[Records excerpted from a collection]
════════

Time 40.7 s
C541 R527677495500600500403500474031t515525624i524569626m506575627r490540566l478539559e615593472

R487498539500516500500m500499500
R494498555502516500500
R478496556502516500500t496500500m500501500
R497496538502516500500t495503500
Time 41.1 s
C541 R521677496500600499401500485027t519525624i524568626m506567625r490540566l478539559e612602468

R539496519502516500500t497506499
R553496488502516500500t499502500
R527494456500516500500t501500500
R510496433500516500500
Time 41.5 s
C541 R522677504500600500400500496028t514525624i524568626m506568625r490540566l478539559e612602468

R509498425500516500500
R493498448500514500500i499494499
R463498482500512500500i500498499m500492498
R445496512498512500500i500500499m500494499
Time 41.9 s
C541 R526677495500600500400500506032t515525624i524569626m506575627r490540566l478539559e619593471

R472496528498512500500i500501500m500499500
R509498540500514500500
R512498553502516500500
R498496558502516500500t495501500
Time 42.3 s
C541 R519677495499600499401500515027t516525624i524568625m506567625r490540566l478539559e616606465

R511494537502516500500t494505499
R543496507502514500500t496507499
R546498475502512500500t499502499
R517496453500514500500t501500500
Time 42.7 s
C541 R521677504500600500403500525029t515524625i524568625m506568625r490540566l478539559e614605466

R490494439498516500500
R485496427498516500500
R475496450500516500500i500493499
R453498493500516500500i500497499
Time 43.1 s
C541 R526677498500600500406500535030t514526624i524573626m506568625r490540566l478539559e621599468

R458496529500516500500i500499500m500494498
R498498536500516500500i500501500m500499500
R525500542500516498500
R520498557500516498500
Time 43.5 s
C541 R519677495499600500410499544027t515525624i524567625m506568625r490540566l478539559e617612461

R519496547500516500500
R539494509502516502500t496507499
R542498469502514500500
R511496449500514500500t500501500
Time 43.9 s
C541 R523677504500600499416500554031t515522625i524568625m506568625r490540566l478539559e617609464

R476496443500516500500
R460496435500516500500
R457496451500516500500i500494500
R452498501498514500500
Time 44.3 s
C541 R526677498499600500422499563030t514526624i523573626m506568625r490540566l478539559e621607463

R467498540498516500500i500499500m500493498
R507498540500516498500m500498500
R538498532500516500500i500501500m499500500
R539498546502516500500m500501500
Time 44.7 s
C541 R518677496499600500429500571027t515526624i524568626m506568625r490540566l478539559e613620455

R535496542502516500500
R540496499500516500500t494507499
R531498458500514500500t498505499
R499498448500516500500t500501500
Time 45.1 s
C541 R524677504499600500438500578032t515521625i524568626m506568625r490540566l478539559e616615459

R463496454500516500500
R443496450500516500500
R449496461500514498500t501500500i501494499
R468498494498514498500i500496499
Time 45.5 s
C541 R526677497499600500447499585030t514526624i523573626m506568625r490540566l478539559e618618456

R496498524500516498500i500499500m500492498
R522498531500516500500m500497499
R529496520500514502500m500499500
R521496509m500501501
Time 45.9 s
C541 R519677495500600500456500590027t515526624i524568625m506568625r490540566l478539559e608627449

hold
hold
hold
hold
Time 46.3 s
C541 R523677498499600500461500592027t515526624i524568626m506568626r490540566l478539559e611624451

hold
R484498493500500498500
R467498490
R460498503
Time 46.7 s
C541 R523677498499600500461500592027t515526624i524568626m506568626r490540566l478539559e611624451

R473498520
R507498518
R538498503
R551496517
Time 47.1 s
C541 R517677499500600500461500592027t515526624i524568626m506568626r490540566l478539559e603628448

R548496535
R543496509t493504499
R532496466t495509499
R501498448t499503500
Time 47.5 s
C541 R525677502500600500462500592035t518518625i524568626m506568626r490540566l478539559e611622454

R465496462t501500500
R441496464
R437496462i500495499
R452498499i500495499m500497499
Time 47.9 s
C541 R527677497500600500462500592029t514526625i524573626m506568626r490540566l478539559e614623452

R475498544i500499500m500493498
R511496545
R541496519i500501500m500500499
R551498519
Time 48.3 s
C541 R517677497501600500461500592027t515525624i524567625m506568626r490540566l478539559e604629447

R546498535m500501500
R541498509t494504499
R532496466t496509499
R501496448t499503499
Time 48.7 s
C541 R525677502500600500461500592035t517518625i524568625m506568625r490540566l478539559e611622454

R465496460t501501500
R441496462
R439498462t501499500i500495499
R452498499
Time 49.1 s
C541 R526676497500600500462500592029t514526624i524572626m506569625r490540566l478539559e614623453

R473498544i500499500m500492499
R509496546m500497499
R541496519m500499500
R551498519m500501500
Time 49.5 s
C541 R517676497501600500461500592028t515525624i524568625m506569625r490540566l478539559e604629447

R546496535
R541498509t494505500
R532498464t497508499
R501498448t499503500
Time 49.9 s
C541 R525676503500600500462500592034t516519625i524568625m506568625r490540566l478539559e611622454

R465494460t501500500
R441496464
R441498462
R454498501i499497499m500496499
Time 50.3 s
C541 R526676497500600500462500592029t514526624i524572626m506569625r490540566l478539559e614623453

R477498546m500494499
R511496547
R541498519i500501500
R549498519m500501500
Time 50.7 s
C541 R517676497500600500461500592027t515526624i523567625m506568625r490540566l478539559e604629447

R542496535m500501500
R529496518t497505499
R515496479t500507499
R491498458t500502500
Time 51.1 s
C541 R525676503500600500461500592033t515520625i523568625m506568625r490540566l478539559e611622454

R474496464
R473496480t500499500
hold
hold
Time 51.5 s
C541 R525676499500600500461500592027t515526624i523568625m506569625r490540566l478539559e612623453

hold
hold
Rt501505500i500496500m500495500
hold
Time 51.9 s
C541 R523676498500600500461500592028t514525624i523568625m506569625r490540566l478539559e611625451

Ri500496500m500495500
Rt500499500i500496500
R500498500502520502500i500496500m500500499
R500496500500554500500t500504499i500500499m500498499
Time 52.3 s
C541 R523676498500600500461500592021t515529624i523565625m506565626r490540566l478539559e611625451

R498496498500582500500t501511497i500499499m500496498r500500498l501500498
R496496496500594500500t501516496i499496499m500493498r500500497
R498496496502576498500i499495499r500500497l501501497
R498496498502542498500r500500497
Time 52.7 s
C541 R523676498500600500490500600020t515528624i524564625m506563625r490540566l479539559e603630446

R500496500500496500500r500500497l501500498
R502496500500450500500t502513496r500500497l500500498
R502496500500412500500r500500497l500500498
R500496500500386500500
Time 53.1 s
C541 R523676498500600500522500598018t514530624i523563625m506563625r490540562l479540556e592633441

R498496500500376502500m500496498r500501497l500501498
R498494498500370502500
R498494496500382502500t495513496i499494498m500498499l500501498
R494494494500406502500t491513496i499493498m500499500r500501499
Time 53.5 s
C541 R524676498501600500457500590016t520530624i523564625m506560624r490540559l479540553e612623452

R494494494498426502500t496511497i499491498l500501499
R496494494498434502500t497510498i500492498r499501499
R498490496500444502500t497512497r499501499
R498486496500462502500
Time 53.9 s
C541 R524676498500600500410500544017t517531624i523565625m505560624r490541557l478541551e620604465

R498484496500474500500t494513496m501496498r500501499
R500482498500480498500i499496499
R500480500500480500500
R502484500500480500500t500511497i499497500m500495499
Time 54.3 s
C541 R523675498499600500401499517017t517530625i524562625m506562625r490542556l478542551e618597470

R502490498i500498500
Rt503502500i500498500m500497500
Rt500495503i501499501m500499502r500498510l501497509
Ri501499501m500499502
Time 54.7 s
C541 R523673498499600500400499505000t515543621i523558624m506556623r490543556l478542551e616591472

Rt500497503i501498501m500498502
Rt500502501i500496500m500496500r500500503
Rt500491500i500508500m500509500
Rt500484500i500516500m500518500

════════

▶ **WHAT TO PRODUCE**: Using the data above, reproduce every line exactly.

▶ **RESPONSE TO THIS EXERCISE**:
Time 40.7 s
C541 R527677495500600500403500474031t515525624i524569626m506575627r490540566l478539559e615593472

R487498539500516500500m500499500
R494498555502516500500
R478496556502516500500t496500500m500501500
R497496538502516500500t495503500
Time 41.1 s
C541 R521677496500600499401500485027t519525624i524568626m506567625r490540566l478539559e612602468

R539496519502516500500t497506499
R553496488502516500500t499502500
R527494456500516500500t501500500
R510496433500516500500
Time 41.5 s
C541 R522677504500600500400500496028t514525624i524568626m506568625r490540566l478539559e612602468

R509498425500516500500
R493498448500514500500i499494499
R463498482500512500500i500498499m500492498
R445496512498512500500i500500499m500494499
Time 41.9 s
C541 R526677495500600500400500506032t515525624i524569626m506575627r490540566l478539559e619593471

R472496528498512500500i500501500m500499500
R509498540500514500500
R512498553502516500500
R498496558502516500500t495501500
Time 42.3 s
C541 R519677495499600499401500515027t516525624i524568625m506567625r490540566l478539559e616606465

R511494537502516500500t494505499
R543496507502514500500t496507499
R546498475502512500500t499502499
R517496453500514500500t501500500
Time 42.7 s
C541 R521677504500600500403500525029t515524625i524568625m506568625r490540566l478539559e614605466

R490494439498516500500
R485496427498516500500
R475496450500516500500i500493499
R453498493500516500500i500497499
Time 43.1 s
C541 R526677498500600500406500535030t514526624i524573626m506568625r490540566l478539559e621599468

R458496529500516500500i500499500m500494498
R498498536500516500500i500501500m500499500
R525500542500516498500
R520498557500516498500
Time 43.5 s
C541 R519677495499600500410499544027t515525624i524567625m506568625r490540566l478539559e617612461

R519496547500516500500
R539494509502516502500t496507499
R542498469502514500500
R511496449500514500500t500501500
Time 43.9 s
C541 R523677504500600499416500554031t515522625i524568625m506568625r490540566l478539559e617609464

R476496443500516500500
R460496435500516500500
R457496451500516500500i500494500
R452498501498514500500
Time 44.3 s
C541 R526677498499600500422499563030t514526624i523573626m506568625r490540566l478539559e621607463

R467498540498516500500i500499500m500493498
R507498540500516498500m500498500
R538498532500516500500i500501500m499500500
R539498546502516500500m500501500
Time 44.7 s
C541 R518677496499600500429500571027t515526624i524568626m506568625r490540566l478539559e613620455

R535496542502516500500
R540496499500516500500t494507499
R531498458500514500500t498505499
R499498448500516500500t500501500
Time 45.1 s
C541 R524677504499600500438500578032t515521625i524568626m506568625r490540566l478539559e616615459

R463496454500516500500
R443496450500516500500
R449496461500514498500t501500500i501494499
R468498494498514498500i500496499
Time 45.5 s
C541 R526677497499600500447499585030t514526624i523573626m506568625r490540566l478539559e618618456

R496498524500516498500i500499500m500492498
R522498531500516500500m500497499
R529496520500514502500m500499500
R521496509m500501501
Time 45.9 s
C541 R519677495500600500456500590027t515526624i524568625m506568625r490540566l478539559e608627449

hold
hold
hold
hold
Time 46.3 s
C541 R523677498499600500461500592027t515526624i524568626m506568626r490540566l478539559e611624451

hold
R484498493500500498500
R467498490
R460498503
Time 46.7 s
C541 R523677498499600500461500592027t515526624i524568626m506568626r490540566l478539559e611624451

R473498520
R507498518
R538498503
R551496517
Time 47.1 s
C541 R517677499500600500461500592027t515526624i524568626m506568626r490540566l478539559e603628448

R548496535
R543496509t493504499
R532496466t495509499
R501498448t499503500
Time 47.5 s
C541 R525677502500600500462500592035t518518625i524568626m506568626r490540566l478539559e611622454

R465496462t501500500
R441496464
R437496462i500495499
R452498499i500495499m500497499
Time 47.9 s
C541 R527677497500600500462500592029t514526625i524573626m506568626r490540566l478539559e614623452

R475498544i500499500m500493498
R511496545
R541496519i500501500m500500499
R551498519
Time 48.3 s
C541 R517677497501600500461500592027t515525624i524567625m506568626r490540566l478539559e604629447

R546498535m500501500
R541498509t494504499
R532496466t496509499
R501496448t499503499
Time 48.7 s
C541 R525677502500600500461500592035t517518625i524568625m506568625r490540566l478539559e611622454

R465496460t501501500
R441496462
R439498462t501499500i500495499
R452498499
Time 49.1 s
C541 R526676497500600500462500592029t514526624i524572626m506569625r490540566l478539559e614623453

R473498544i500499500m500492499
R509496546m500497499
R541496519m500499500
R551498519m500501500
Time 49.5 s
C541 R517676497501600500461500592028t515525624i524568625m506569625r490540566l478539559e604629447

R546496535
R541498509t494505500
R532498464t497508499
R501498448t499503500
Time 49.9 s
C541 R525676503500600500462500592034t516519625i524568625m506568625r490540566l478539559e611622454

R465494460t501500500
R441496464
R441498462
R454498501i499497499m500496499
Time 50.3 s
C541 R526676497500600500462500592029t514526624i524572626m506569625r490540566l478539559e614623453

R477498546m500494499
R511496547
R541498519i500501500
R549498519m500501500
Time 50.7 s
C541 R517676497500600500461500592027t515526624i523567625m506568625r490540566l478539559e604629447

R542496535m500501500
R529496518t497505499
R515496479t500507499
R491498458t500502500
Time 51.1 s
C541 R525676503500600500461500592033t515520625i523568625m506568625r490540566l478539559e611622454

R474496464
R473496480t500499500
hold
hold
Time 51.5 s
C541 R525676499500600500461500592027t515526624i523568625m506569625r490540566l478539559e612623453

hold
hold
Rt501505500i500496500m500495500
hold
Time 51.9 s
C541 R523676498500600500461500592028t514525624i523568625m506569625r490540566l478539559e611625451

Ri500496500m500495500
Rt500499500i500496500
R500498500502520502500i500496500m500500499
R500496500500554500500t500504499i500500499m500498499
Time 52.3 s
C541 R523676498500600500461500592021t515529624i523565625m506565626r490540566l478539559e611625451

R498496498500582500500t501511497i500499499m500496498r500500498l501500498
R496496496500594500500t501516496i499496499m500493498r500500497
R498496496502576498500i499495499r500500497l501501497
R498496498502542498500r500500497
Time 52.7 s
C541 R523676498500600500490500600020t515528624i524564625m506563625r490540566l479539559e603630446

R500496500500496500500r500500497l501500498
R502496500500450500500t502513496r500500497l500500498
R502496500500412500500r500500497l500500498
R500496500500386500500
Time 53.1 s
C541 R523676498500600500522500598018t514530624i523563625m506563625r490540562l479540556e592633441

R498496500500376502500m500496498r500501497l500501498
R498494498500370502500
R498494496500382502500t495513496i499494498m500498499l500501498
R494494494500406502500t491513496i499493498m500499500r500501499
Time 53.5 s
C541 R524676498501600500457500590016t520530624i523564625m506560624r490540559l479540553e612623452

R494494494498426502500t496511497i499491498l500501499
R496494494498434502500t497510498i500492498r499501499
R498490496500444502500t497512497r499501499
R498486496500462502500
Time 53.9 s
C541 R524676498500600500410500544017t517531624i523565625m505560624r490541557l478541551e620604465

R498484496500474500500t494513496m501496498r500501499
R500482498500480498500i499496499
R500480500500480500500
R502484500500480500500t500511497i499497500m500495499
Time 54.3 s
C541 R523675498499600500401499517017t517530625i524562625m506562625r490542556l478542551e618597470

R502490498i500498500
Rt503502500i500498500m500497500
Rt500495503i501499501m500499502r500498510l501497509
Ri501499501m500499502
Time 54.7 s
C541 R523673498499600500400499505000t515543621i523558624m506556623r490543556l478542551e616591472

Rt500497503i501498501m500498502
Rt500502501i500496500m500496500r500500503
Rt500491500i500508500m500509500
Rt500484500i500516500m500518500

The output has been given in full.